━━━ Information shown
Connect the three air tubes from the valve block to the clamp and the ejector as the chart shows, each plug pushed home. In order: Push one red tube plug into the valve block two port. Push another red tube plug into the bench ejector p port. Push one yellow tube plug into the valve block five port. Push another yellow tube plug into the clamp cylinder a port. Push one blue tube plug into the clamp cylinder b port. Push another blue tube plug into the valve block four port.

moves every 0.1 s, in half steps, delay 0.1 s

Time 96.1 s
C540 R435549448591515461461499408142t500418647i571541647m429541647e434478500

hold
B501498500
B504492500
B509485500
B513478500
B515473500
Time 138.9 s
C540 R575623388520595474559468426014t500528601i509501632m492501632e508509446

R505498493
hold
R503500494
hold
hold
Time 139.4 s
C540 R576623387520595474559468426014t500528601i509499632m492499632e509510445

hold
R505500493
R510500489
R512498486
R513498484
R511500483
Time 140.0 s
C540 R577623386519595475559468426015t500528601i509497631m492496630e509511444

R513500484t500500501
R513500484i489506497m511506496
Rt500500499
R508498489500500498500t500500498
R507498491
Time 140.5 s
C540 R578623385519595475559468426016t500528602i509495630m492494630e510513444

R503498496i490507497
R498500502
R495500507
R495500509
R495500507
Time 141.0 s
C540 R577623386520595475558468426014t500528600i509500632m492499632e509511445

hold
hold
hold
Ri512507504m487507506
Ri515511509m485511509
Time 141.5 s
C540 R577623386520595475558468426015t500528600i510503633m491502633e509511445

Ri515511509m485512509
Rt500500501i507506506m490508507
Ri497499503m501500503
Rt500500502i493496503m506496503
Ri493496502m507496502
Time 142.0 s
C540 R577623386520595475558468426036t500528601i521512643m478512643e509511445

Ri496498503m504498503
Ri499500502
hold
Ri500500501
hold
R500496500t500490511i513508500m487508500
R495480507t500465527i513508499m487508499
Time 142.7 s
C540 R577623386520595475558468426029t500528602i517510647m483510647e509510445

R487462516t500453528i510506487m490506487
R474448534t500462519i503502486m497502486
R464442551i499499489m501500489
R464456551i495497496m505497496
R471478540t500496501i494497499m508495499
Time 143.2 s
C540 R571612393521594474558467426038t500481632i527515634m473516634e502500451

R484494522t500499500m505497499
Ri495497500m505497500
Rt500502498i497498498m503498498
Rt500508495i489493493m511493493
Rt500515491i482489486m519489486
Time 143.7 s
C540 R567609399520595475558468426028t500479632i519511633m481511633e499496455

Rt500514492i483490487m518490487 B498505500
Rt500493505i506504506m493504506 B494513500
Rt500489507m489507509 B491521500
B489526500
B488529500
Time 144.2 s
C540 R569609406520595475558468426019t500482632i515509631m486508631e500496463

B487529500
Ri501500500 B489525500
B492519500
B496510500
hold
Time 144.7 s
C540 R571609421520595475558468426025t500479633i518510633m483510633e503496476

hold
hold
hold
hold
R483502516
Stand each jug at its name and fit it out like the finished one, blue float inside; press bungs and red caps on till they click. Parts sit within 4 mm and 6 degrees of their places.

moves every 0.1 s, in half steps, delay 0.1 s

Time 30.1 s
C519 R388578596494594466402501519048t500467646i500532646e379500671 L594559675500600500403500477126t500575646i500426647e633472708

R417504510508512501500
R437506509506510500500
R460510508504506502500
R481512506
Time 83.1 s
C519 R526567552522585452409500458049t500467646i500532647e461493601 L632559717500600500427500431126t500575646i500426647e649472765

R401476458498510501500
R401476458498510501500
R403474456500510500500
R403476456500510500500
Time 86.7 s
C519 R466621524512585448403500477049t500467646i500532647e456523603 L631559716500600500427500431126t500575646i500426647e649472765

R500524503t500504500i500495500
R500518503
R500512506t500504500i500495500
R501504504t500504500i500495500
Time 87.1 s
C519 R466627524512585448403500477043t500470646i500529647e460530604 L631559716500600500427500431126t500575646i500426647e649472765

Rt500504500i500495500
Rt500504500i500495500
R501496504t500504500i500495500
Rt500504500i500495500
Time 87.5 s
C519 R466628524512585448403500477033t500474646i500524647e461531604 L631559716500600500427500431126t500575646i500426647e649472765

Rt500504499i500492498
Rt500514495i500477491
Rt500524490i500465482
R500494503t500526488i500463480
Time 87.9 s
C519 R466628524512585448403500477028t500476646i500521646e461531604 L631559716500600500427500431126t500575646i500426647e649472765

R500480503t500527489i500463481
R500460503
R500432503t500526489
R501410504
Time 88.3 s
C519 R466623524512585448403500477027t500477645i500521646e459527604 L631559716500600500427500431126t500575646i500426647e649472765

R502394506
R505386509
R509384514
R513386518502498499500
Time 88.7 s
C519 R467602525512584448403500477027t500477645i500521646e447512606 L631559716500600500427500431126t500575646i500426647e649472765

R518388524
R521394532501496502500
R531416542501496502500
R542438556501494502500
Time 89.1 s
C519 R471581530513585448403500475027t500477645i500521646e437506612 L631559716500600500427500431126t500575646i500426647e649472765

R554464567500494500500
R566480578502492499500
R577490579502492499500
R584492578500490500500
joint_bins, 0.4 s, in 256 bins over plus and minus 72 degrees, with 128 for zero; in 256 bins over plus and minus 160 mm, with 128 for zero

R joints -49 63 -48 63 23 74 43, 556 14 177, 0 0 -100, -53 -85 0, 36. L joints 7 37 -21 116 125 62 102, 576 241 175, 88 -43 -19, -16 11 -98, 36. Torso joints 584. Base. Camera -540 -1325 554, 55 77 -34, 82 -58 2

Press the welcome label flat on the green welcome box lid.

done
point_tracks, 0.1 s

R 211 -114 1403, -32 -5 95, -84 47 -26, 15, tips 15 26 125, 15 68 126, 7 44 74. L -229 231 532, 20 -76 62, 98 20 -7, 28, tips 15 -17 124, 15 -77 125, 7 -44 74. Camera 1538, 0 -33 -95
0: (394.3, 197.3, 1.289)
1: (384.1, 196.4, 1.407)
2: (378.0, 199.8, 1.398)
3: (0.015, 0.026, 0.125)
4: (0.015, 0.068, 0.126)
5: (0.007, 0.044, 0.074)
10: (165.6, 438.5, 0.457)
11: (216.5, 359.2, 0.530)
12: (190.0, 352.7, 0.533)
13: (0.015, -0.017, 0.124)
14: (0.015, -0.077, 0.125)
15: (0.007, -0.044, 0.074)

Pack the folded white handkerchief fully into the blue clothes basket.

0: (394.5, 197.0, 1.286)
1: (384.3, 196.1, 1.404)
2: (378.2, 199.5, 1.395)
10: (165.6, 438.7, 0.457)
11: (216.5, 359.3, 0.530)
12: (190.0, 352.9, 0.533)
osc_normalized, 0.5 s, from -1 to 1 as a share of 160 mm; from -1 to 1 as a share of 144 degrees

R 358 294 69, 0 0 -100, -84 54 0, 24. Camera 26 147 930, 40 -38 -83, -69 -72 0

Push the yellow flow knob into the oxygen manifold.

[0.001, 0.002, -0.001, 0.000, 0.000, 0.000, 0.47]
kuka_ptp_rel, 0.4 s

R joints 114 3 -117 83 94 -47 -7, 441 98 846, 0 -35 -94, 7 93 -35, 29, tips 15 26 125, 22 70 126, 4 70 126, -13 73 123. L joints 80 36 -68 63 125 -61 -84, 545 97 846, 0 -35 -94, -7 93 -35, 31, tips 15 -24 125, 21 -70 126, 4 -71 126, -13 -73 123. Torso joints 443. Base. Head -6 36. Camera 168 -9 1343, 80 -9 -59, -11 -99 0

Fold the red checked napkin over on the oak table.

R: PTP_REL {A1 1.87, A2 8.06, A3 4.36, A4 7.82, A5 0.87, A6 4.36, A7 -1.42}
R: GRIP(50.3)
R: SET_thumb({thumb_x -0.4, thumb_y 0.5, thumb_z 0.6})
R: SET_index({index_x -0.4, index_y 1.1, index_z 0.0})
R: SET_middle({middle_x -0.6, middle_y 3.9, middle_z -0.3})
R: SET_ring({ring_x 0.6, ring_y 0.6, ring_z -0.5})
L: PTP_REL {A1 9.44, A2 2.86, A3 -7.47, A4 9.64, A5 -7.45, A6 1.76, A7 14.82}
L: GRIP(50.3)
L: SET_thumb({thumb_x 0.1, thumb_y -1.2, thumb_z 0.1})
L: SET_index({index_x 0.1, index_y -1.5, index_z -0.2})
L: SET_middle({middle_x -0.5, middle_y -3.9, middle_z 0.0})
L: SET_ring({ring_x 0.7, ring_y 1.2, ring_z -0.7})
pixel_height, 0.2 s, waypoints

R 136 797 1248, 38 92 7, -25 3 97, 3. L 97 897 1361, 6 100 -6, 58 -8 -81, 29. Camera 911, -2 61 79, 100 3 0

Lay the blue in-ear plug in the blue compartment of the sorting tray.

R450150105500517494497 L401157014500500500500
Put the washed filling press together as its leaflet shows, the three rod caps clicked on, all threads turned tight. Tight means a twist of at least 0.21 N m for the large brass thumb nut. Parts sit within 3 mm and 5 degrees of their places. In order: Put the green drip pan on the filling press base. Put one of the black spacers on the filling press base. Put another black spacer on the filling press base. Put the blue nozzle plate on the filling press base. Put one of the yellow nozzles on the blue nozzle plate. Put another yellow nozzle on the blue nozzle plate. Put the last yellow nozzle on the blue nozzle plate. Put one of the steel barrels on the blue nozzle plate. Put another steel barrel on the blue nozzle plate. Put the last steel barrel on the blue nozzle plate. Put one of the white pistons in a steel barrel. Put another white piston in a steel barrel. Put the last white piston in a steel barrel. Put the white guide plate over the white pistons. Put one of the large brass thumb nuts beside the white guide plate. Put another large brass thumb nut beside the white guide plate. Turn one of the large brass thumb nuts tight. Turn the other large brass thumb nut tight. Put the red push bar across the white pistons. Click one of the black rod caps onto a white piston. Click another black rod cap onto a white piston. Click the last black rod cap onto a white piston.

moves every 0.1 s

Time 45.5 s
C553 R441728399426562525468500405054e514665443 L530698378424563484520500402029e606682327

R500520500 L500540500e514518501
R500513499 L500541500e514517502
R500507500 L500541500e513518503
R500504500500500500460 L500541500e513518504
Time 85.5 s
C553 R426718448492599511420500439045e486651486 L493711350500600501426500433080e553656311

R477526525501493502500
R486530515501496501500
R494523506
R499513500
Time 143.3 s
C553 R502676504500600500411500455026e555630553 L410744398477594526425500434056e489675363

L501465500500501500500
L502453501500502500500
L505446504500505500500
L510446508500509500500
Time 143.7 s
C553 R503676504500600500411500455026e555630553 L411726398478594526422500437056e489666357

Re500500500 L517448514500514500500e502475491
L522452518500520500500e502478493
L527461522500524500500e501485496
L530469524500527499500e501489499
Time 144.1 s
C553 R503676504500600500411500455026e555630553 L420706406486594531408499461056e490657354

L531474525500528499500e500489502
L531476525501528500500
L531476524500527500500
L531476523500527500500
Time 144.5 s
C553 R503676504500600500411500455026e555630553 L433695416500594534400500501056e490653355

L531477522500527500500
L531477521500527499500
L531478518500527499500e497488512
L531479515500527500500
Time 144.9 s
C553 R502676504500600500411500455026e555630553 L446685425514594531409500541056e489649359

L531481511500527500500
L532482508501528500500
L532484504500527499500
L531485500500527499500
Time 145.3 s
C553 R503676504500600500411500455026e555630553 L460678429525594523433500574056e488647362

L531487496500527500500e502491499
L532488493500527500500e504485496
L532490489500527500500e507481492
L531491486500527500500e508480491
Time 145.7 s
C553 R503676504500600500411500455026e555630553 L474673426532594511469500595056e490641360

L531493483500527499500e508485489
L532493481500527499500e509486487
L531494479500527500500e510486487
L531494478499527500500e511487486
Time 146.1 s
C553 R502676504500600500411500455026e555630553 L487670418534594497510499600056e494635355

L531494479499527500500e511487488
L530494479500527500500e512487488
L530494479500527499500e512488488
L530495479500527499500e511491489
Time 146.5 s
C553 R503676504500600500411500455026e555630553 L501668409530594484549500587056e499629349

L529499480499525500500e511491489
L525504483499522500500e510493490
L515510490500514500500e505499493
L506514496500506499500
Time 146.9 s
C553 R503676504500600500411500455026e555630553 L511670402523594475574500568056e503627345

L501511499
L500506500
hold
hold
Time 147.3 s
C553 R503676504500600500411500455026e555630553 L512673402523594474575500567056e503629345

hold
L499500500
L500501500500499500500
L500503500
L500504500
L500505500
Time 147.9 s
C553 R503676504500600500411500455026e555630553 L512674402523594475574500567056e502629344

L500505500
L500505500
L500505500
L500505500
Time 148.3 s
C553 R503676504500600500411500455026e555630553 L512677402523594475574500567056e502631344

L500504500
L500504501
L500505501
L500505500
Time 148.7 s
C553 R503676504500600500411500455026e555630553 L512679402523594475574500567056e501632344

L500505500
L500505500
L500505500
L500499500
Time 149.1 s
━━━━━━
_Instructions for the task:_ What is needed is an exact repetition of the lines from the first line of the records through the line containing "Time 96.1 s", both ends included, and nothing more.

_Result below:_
Connect the three air tubes from the valve block to the clamp and the ejector as the chart shows, each plug pushed home. In order: Push one red tube plug into the valve block two port. Push another red tube plug into the bench ejector p port. Push one yellow tube plug into the valve block five port. Push another yellow tube plug into the clamp cylinder a port. Push one blue tube plug into the clamp cylinder b port. Push another blue tube plug into the valve block four port.

moves every 0.1 s, in half steps, delay 0.1 s

Time 96.1 s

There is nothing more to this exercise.